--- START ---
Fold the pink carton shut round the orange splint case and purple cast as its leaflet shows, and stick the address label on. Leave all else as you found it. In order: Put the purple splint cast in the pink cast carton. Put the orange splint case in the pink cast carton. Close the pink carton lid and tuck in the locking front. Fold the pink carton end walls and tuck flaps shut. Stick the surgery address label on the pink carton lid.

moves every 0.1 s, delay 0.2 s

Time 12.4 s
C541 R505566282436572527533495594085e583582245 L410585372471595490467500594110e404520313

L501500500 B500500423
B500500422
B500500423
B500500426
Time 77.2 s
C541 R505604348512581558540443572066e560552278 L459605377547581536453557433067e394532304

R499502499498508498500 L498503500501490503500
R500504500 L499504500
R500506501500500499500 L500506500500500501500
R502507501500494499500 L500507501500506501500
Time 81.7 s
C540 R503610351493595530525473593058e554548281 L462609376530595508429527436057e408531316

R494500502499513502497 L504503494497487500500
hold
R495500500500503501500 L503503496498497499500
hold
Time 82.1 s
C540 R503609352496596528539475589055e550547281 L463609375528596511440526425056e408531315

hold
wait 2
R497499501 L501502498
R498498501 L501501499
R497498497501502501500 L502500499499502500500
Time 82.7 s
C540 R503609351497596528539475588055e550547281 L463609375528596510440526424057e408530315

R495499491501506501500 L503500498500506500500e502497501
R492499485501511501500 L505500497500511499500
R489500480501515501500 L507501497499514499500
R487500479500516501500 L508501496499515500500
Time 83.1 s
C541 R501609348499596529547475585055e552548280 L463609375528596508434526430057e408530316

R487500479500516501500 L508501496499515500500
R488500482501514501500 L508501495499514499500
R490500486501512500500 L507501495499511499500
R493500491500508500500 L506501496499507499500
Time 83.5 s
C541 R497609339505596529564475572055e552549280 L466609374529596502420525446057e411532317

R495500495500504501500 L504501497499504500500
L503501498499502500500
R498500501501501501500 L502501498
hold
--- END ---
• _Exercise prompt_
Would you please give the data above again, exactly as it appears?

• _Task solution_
Fold the pink carton shut round the orange splint case and purple cast as its leaflet shows, and stick the address label on. Leave all else as you found it. In order: Put the purple splint cast in the pink cast carton. Put the orange splint case in the pink cast carton. Close the pink carton lid and tuck in the locking front. Fold the pink carton end walls and tuck flaps shut. Stick the surgery address label on the pink carton lid.

moves every 0.1 s, delay 0.2 s

Time 12.4 s
C541 R505566282436572527533495594085e583582245 L410585372471595490467500594110e404520313

L501500500 B500500423
B500500422
B500500423
B500500426
Time 77.2 s
C541 R505604348512581558540443572066e560552278 L459605377547581536453557433067e394532304

R499502499498508498500 L498503500501490503500
R500504500 L499504500
R500506501500500499500 L500506500500500501500
R502507501500494499500 L500507501500506501500
Time 81.7 s
C540 R503610351493595530525473593058e554548281 L462609376530595508429527436057e408531316

R494500502499513502497 L504503494497487500500
hold
R495500500500503501500 L503503496498497499500
hold
Time 82.1 s
C540 R503609352496596528539475589055e550547281 L463609375528596511440526425056e408531315

hold
wait 2
R497499501 L501502498
R498498501 L501501499
R497498497501502501500 L502500499499502500500
Time 82.7 s
C540 R503609351497596528539475588055e550547281 L463609375528596510440526424057e408530315

R495499491501506501500 L503500498500506500500e502497501
R492499485501511501500 L505500497500511499500
R489500480501515501500 L507501497499514499500
R487500479500516501500 L508501496499515500500
Time 83.1 s
C541 R501609348499596529547475585055e552548280 L463609375528596508434526430057e408530316

R487500479500516501500 L508501496499515500500
R488500482501514501500 L508501495499514499500
R490500486501512500500 L507501495499511499500
R493500491500508500500 L506501496499507499500
Time 83.5 s
C541 R497609339505596529564475572055e552549280 L466609374529596502420525446057e411532317

R495500495500504501500 L504501497499504500500
L503501498499502500500
R498500501501501501500 L502501498
hold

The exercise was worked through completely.